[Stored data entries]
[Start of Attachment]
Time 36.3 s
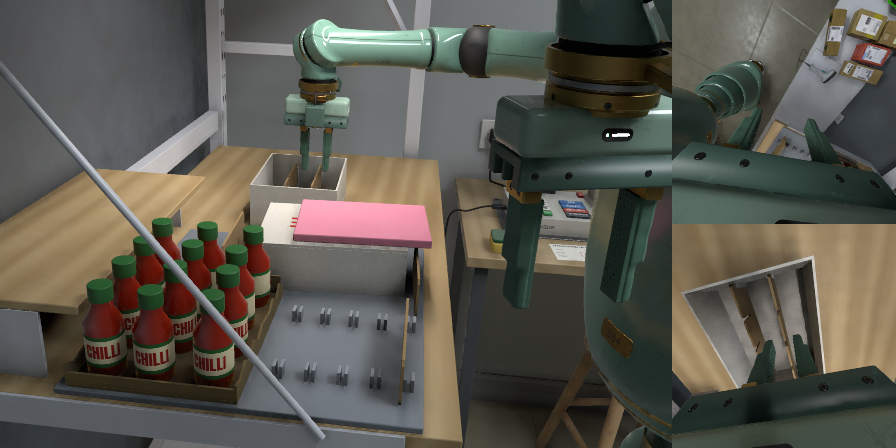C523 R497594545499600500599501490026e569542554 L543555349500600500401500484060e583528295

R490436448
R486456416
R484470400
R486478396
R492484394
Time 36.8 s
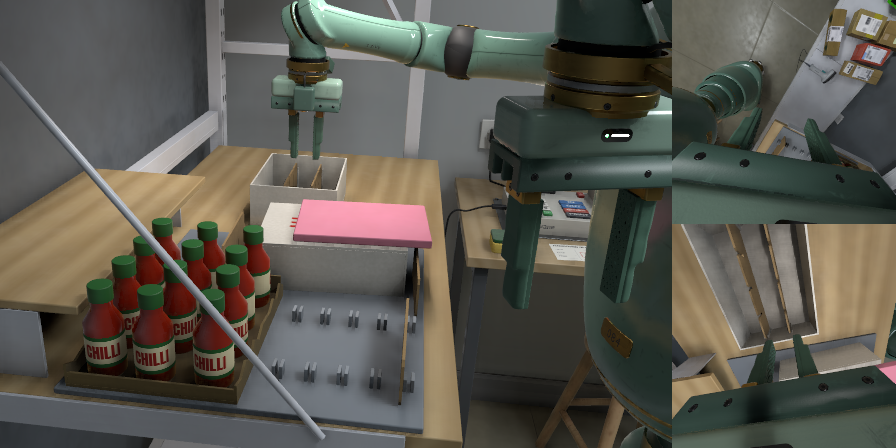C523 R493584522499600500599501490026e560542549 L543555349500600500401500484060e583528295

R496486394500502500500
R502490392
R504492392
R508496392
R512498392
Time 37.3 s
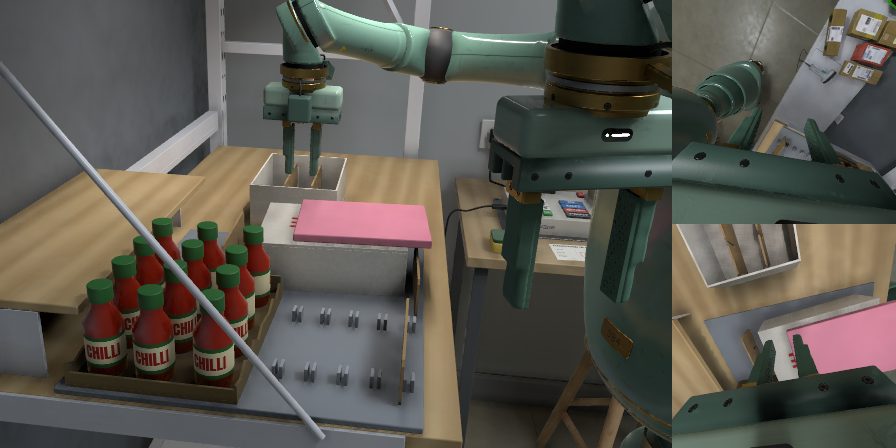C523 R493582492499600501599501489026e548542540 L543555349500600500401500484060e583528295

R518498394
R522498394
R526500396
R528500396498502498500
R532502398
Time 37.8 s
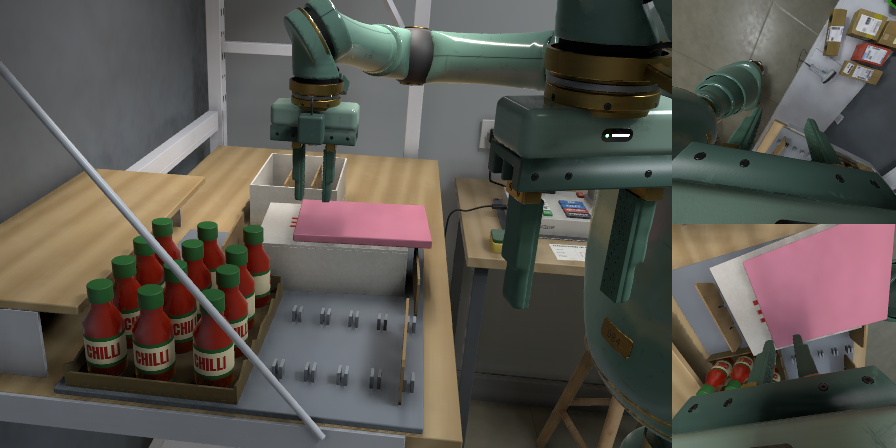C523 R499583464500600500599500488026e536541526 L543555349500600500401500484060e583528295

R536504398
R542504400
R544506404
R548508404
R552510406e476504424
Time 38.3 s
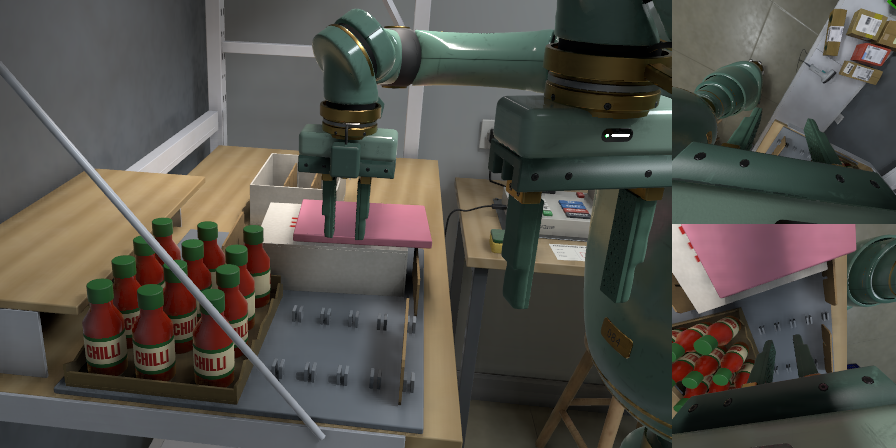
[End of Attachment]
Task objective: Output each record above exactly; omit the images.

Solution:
Time 36.3 s
C523 R497594545499600500599501490026e569542554 L543555349500600500401500484060e583528295

R490436448
R486456416
R484470400
R486478396
R492484394
Time 36.8 s
C523 R493584522499600500599501490026e560542549 L543555349500600500401500484060e583528295

R496486394500502500500
R502490392
R504492392
R508496392
R512498392
Time 37.3 s
C523 R493582492499600501599501489026e548542540 L543555349500600500401500484060e583528295

R518498394
R522498394
R526500396
R528500396498502498500
R532502398
Time 37.8 s
C523 R499583464500600500599500488026e536541526 L543555349500600500401500484060e583528295

R536504398
R542504400
R544506404
R548508404
R552510406e476504424
Time 38.3 s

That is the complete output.